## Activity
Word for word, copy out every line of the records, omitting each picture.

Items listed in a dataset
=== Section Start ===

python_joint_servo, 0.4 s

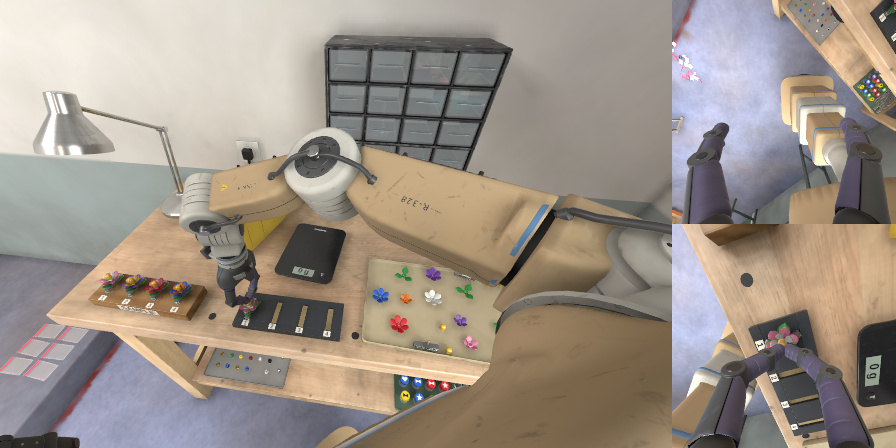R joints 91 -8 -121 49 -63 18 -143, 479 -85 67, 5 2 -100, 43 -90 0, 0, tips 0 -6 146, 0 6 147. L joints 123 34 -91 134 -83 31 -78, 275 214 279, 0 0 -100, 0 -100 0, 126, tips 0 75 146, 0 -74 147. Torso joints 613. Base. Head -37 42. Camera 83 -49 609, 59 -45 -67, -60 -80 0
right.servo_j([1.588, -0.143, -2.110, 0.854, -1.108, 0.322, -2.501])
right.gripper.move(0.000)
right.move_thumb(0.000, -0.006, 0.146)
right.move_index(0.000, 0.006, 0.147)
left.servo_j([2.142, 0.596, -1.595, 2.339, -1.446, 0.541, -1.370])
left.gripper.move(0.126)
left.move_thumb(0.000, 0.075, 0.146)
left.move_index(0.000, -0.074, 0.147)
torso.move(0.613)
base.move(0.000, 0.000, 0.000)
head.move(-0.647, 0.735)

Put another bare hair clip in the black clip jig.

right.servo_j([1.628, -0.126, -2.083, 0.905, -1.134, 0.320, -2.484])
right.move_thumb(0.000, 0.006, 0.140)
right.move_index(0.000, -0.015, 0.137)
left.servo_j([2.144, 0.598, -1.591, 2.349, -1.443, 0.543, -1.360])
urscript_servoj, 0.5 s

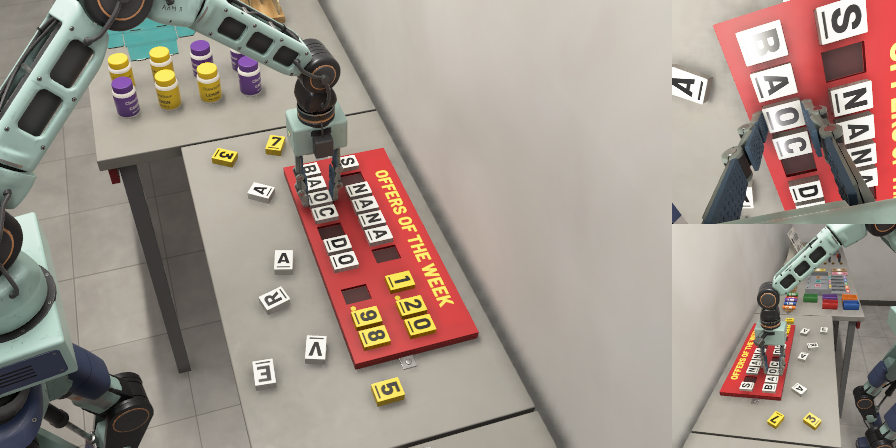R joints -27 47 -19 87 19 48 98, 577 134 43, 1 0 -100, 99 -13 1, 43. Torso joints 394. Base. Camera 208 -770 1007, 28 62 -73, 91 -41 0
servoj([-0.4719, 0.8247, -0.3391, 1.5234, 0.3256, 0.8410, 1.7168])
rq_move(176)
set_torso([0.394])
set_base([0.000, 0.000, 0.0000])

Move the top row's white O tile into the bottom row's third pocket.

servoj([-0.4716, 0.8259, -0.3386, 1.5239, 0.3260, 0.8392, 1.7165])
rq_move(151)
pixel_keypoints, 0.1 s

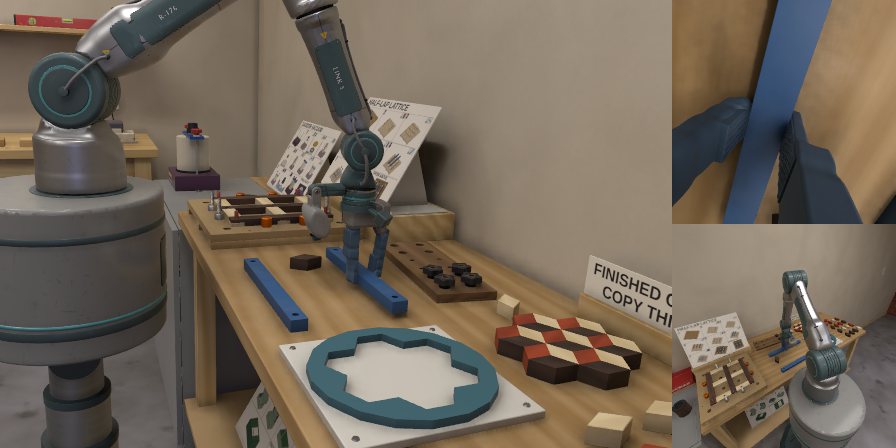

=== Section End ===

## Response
python_joint_servo, 0.4 s

R joints 91 -8 -121 49 -63 18 -143, 479 -85 67, 5 2 -100, 43 -90 0, 0, tips 0 -6 146, 0 6 147. L joints 123 34 -91 134 -83 31 -78, 275 214 279, 0 0 -100, 0 -100 0, 126, tips 0 75 146, 0 -74 147. Torso joints 613. Base. Head -37 42. Camera 83 -49 609, 59 -45 -67, -60 -80 0
right.servo_j([1.588, -0.143, -2.110, 0.854, -1.108, 0.322, -2.501])
right.gripper.move(0.000)
right.move_thumb(0.000, -0.006, 0.146)
right.move_index(0.000, 0.006, 0.147)
left.servo_j([2.142, 0.596, -1.595, 2.339, -1.446, 0.541, -1.370])
left.gripper.move(0.126)
left.move_thumb(0.000, 0.075, 0.146)
left.move_index(0.000, -0.074, 0.147)
torso.move(0.613)
base.move(0.000, 0.000, 0.000)
head.move(-0.647, 0.735)

Put another bare hair clip in the black clip jig.

right.servo_j([1.628, -0.126, -2.083, 0.905, -1.134, 0.320, -2.484])
right.move_thumb(0.000, 0.006, 0.140)
right.move_index(0.000, -0.015, 0.137)
left.servo_j([2.144, 0.598, -1.591, 2.349, -1.443, 0.543, -1.360])
urscript_servoj, 0.5 s

R joints -27 47 -19 87 19 48 98, 577 134 43, 1 0 -100, 99 -13 1, 43. Torso joints 394. Base. Camera 208 -770 1007, 28 62 -73, 91 -41 0
servoj([-0.4719, 0.8247, -0.3391, 1.5234, 0.3256, 0.8410, 1.7168])
rq_move(176)
set_torso([0.394])
set_base([0.000, 0.000, 0.0000])

Move the top row's white O tile into the bottom row's third pocket.

servoj([-0.4716, 0.8259, -0.3386, 1.5239, 0.3260, 0.8392, 1.7165])
rq_move(151)
pixel_keypoints, 0.1 s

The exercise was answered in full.